In Equation (1), p is the pressure drop, V is the volume, m the mass, and A the cross sectional area. χ is the friction coefficient and k the stiffness factor of the membrane. If we now compare the equation of an electric resistor, inductor and capacitor (RCL)-series-oscillator with Equation (1), we can define constants of the volume flow as fluidic capacitance C, resistance R and inductance L, see Equation (2) [14]:

$$\frac{k}{A^2}=C; \frac{\chi }{A^2}=R; \frac{m}{A^2}=L$$

(2)

The lumped parameter model of a fluidic system is build up similar to an electric circuit and consists of parts like fluidic resistors, capacitances, and inductances, see Equation (2). By subdividing the fluidic system into defined parts with known behavior Equation (1) can be used to build a network based on the mesh equations of an electric circuit. The lumped parameters can be calculated with the mathematics of pipe hydraulics and mechanics. The schematic of the lumped parameter model is shown in Figure 4. For simplification the schematic is drawn with the equivalent electric counterparts.

Figure 4. Schematic of the lumped parameter model.
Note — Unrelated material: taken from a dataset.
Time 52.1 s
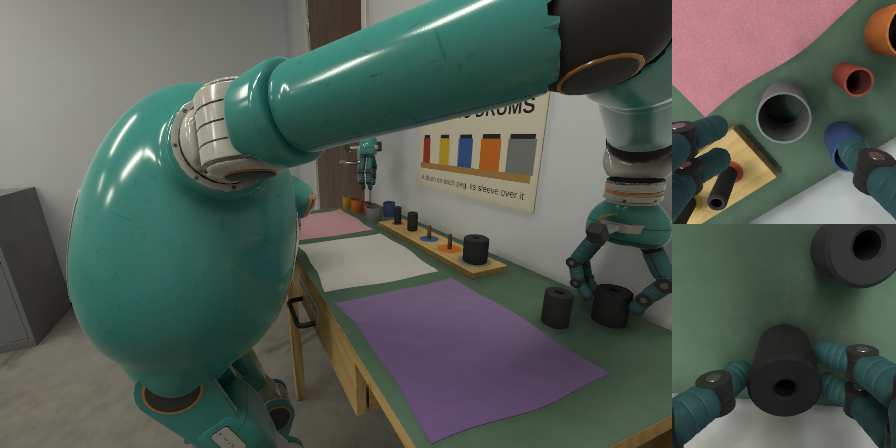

Element 1: source pressure applied at the inlet and outlet. Element 2 is the valve, and element 3 is the storage capacitance. Element 4 represents a piezo-electrically actuated membrane and element 5 is the fluidic resistance between two nodes.
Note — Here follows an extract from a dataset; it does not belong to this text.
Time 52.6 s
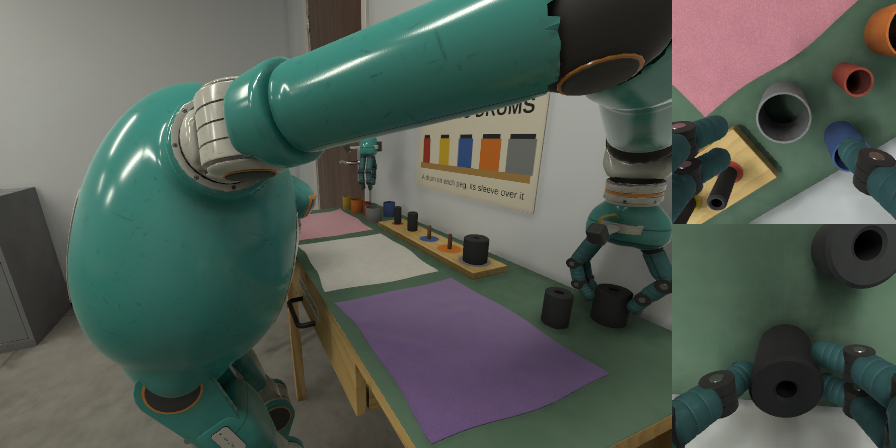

Figure 4. Schematic of the lumped parameter model. Element 1: source pressure applied at the inlet and outlet. Element 2 is the valve, and element 3 is the storage capacitance. Element 4 represents a piezo-electrically actuated membrane and element 5 is the fluidic resistance between two nodes.

The lumped parameter model, shown in Figure 4, is used to calculate the fluidic flow at a node, and the pressure drop between two nodes with the law of mass conservation, see Equation (3):

$$\frac{dV}{dt}=q_{in}-q_{out}$$

(3)

In Equation (3) q_in is the volume flow to a node and q_out the flow out of a node. The time-dependent change in volume $\dot{V}$ for a piezoelectrically actuated membrane can be written as a function of the applied pressure p and voltage U, see Equation (4):

$$\frac{dV}{dt}={\frac{\partial V}{\partial p}|}_U*\frac{\partial p}{\partial t}+{\frac{\partial V}{\partial U}|}_p*\frac{\partial U}{\partial t}$$

(4)

By inserting Equation (3) in Equation (4), Equation (5) can be concluded:

$$\frac{\partial p}{\partial t}=\frac{q_{in}-q_{out}- \frac{\partial V}{\partial U}|p \times \frac{\partial U}{\partial t}}{{\frac{\partial V}{\partial p}|}_U}$$

(5)

The piezoceramic actuator is driven with a square wave signal. To circumvent the mathematical problem of differentiation of this square wave function, Equation (5) is integrated, see Equation (6). Equation (6) is used in the lumped parameter model for the deflection of the piezoelectrically actuated membranes and the storage membrane, see elements 3 and 4 in Figure 4:

$$p={{\displaystyle \int }}^{\text{}}\frac{q_{in}-q_{out}- \frac{\partial V}{\partial U}|p\times \frac{\partial U}{\partial t}}{{\frac{\partial V}{\partial p}|}_U}dt=\frac{V_{in}-V_{out}-\frac{\partial V}{\partial U}|p \times U}{C_p}$$

(6)

The denominator in Equation (6) is the capacitance of the membrane, and is hence written as C_p. After building up the drug delivery system with lumped parameters, the discrete parts have to be calculated, see Figure 4. To calculate the lumped parameters fluidic calculations and mechanical simulations have to be conducted. The inductance L can be calculated with the knowledge of the dimensions and the density of the fluid [8]. The constant resistance, see Figure 4 element 5, of the channels can be calculated by the knowledge of pipe hydraulics and a dimensionless factor for the cross sectional area. The resistance of a valve has a range between infinity and a minimum value, when the gap is fully opened. Due to this fact, a function has to be found which models the behavior of the valve dependent on the applied voltage and pressure. The capacitance C_p is defined as the change of volume due to an applied pressure while the applied voltage is zero. The current source, see Figure 4, defines the dependence of the displacement of the membrane of the applied voltage on the piezoelectric actuator. The capacitance and the current generator act additively and change the pressure under the membrane.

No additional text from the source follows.